Finishing my 1st marathon
Well it turns out I COULD do long distance triathlon. I COULD do an 11 or 12 hour race. I just had to learn how to do it, how to train myself properly, how to hydrate properly, make sure there was a portapotty somewhere, and believe in my own abilities.
Did a switch suddenly get flipped so that I knew I could do it? No. For me it was more a step-by-step process with small successes that built upon each other. There were setbacks along the way but each challenge that I met contributed to my belief that my assumptions and beliefs were absolutely WRONG! What was going on in my head - not only was it not real, it was inaccurate and/or outdated. If I hadn't challenged those beliefs, sometimes purposely and sometimes by accident, I would never have known how wrong I was. I would not now be training for my 9th Ironman race in Arizona this November 2016.

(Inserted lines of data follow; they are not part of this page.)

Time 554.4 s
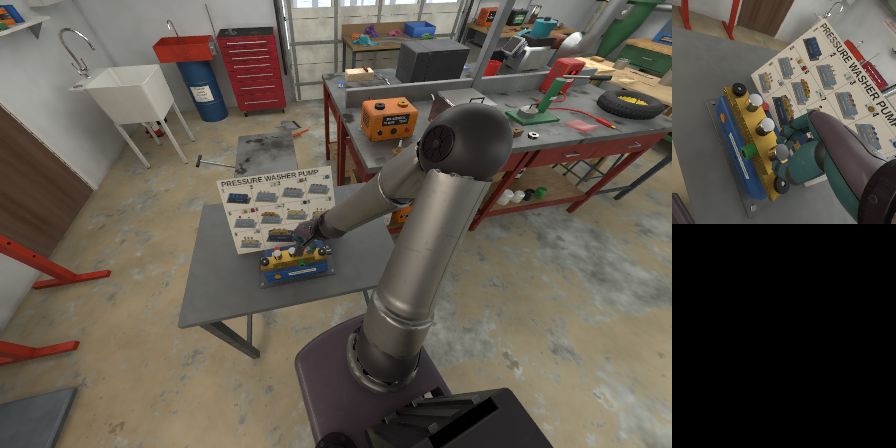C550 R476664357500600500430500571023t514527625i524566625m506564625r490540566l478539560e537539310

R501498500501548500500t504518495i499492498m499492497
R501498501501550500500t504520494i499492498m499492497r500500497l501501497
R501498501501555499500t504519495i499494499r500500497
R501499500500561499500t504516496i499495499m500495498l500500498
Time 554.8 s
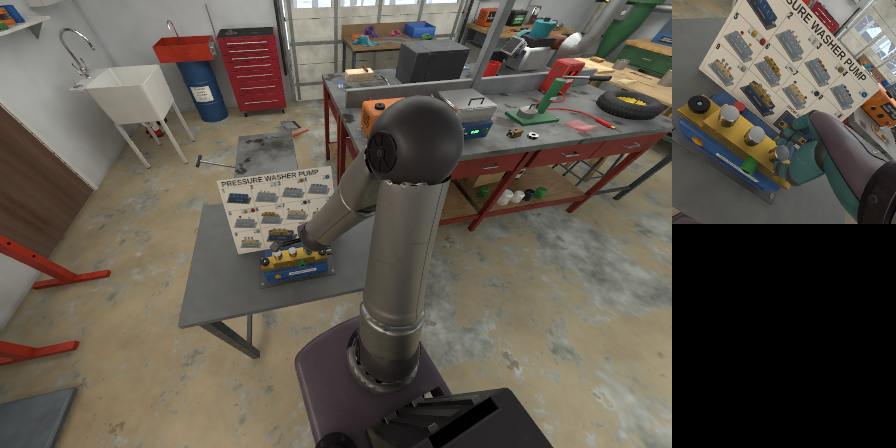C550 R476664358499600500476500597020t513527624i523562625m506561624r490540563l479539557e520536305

I've had this quote near the top of this blog for a few years now...
"We limit what we can do by believing our limits are real and unmoving. These limits are self-imposed and simply need to be challenged. What if you are far greater than you think?" ~~Coach Skip SladeWhat are you telling yourself that might not actually be true? What supposed truth is guiding you that is outdated and/or wrong? What limits have you imposed on yourself that merely need to be challenged? What are you afraid of that, with the right support, you could vanquish?

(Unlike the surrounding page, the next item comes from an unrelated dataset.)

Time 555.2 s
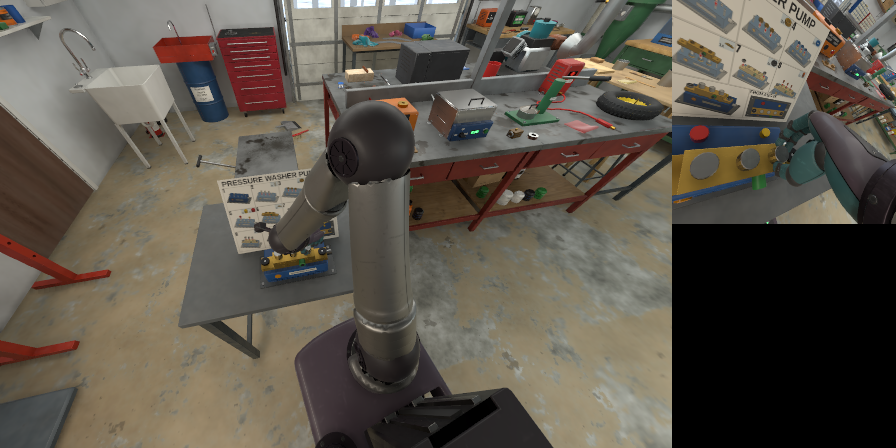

- I can't swim - I'm afraid of the water!
- I can't put my face in the water without panicking!
- I'm not a runner - I could never run a mile/a 5K/a half marathon!
- I haven't ridden a bike since I was a kid. No way I could ride 12 miles!
- I could probably swim and ride a bike but I could never run!
- I'm not an 'athlete'. Triathlon is for someone else!
What are you waiting for? Perceptions - Change Them!